Installation

Software installation outside python

sudo apt install git

Datatoolbox python dependencies

See enviroment file.

Set up datatoolbox and connect to a database

First time you import datatoolbox, you need to set up the local database and link it to datatoolbox. Otherwise, a simple SANDBOX data structure is loaded for playing around.

1) Create local empty database folder

import datatoolbox as dt
dt.admin.create_empty_datashelf('/your/path/on/local/hard_disk')

This created an empty database that can be linked to datatoolbox. This link is one by creating you personal setting including you name and the same path to the database folder on you hard disk without quotation marks.

dt.admin.change_personal_config()

_images/config_input.png

2) Set up remote Access

Datatoolbox allows to automatically integrate new data sets by using git + ssh connections. However, this requires having git installed on you system and ssh connection properly set up.

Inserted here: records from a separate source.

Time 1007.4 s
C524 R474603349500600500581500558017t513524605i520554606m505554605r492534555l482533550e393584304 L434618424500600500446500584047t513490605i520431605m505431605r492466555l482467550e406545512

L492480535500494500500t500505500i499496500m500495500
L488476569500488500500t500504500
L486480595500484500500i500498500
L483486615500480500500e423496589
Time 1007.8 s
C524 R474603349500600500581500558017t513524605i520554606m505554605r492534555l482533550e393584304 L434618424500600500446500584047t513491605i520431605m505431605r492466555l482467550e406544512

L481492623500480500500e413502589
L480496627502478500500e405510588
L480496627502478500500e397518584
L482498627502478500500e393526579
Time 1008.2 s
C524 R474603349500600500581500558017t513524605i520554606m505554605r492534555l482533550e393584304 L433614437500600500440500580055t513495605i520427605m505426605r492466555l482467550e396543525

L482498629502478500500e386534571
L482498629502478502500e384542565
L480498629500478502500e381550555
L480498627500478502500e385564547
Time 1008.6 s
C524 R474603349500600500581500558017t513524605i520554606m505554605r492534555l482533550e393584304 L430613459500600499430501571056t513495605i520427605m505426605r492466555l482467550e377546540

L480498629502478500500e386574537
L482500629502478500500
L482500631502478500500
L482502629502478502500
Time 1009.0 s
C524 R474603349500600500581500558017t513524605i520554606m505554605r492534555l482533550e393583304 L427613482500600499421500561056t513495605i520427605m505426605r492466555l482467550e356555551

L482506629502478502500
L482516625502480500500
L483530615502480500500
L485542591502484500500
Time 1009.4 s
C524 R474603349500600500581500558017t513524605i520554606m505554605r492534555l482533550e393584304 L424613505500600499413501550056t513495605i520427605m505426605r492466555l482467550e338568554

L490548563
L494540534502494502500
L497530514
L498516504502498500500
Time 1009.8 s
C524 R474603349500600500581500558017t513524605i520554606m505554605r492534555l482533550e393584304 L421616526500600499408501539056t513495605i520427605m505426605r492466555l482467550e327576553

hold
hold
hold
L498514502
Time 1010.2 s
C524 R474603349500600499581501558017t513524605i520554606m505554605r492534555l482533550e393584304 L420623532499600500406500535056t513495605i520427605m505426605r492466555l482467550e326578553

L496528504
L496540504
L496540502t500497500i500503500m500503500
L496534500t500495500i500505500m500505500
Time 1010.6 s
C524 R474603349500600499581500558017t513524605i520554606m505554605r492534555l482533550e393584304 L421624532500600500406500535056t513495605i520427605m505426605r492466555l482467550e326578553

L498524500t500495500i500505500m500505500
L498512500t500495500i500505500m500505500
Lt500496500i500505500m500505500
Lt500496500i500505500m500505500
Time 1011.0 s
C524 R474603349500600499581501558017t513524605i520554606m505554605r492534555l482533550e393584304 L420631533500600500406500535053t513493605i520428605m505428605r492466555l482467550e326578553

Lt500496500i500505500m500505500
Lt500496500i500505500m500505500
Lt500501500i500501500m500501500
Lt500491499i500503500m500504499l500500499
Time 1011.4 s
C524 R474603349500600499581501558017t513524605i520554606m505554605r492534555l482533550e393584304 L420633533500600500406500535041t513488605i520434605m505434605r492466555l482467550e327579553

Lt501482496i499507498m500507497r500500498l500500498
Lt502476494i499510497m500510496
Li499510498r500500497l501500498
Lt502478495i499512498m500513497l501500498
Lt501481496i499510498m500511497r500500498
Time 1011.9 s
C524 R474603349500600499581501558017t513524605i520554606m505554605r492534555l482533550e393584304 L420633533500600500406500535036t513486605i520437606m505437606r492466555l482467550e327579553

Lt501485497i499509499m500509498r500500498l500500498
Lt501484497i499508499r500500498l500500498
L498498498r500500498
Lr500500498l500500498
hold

The following example shows the outlines the required steps to access gitlab via ssh:

  • Create account and apply to https://gitlab.com/climateanalytics

  • set up ssh key access (https://docs.gitlab.com/ee/ssh/)

Available datasets on gitlab: https://gitlab.com/climateanalytics/datashelf

3) Import remote sources

Import of remote source (using git in the background)

import datatoolbox as dt
dt.core.DB.importSourceFromRemote('WDI_2020')
dt.core.DB.importSourceFromRemote('PRIMAP_2019')

After the import, the datasets will be available in your local database and can be accessed by functions of datatoolbox.